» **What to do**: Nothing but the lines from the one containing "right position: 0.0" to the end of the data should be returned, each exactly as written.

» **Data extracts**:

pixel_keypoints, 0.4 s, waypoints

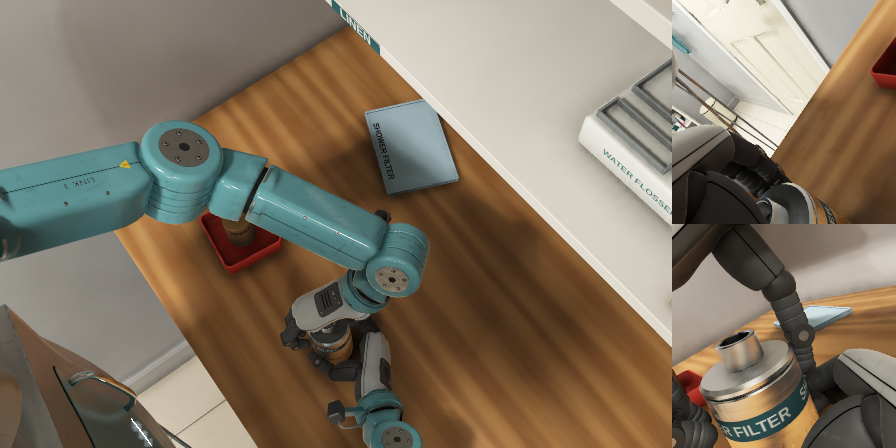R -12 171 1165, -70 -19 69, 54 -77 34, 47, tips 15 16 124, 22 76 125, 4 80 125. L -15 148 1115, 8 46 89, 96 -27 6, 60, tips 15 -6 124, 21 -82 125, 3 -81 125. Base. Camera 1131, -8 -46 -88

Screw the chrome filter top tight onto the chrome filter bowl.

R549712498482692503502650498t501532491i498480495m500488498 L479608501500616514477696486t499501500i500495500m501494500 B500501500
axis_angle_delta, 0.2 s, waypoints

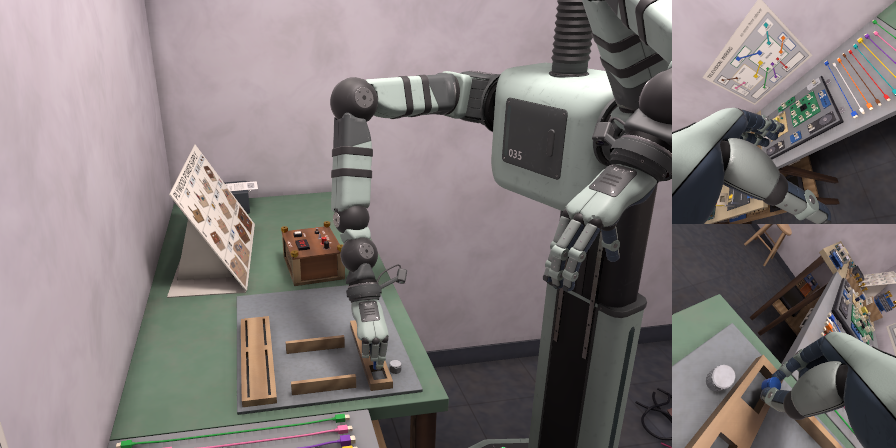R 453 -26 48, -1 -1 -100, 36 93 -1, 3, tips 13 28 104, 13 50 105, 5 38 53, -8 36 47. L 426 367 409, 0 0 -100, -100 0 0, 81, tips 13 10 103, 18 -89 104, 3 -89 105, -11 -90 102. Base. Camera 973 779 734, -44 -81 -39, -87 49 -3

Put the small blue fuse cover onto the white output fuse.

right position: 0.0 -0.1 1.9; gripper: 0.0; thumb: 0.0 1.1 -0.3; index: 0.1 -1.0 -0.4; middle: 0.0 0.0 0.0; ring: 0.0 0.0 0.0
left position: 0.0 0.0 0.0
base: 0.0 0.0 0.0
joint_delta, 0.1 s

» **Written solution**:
right position: 0.0 -0.1 1.9; gripper: 0.0; thumb: 0.0 1.1 -0.3; index: 0.1 -1.0 -0.4; middle: 0.0 0.0 0.0; ring: 0.0 0.0 0.0
left position: 0.0 0.0 0.0
base: 0.0 0.0 0.0
joint_delta, 0.1 s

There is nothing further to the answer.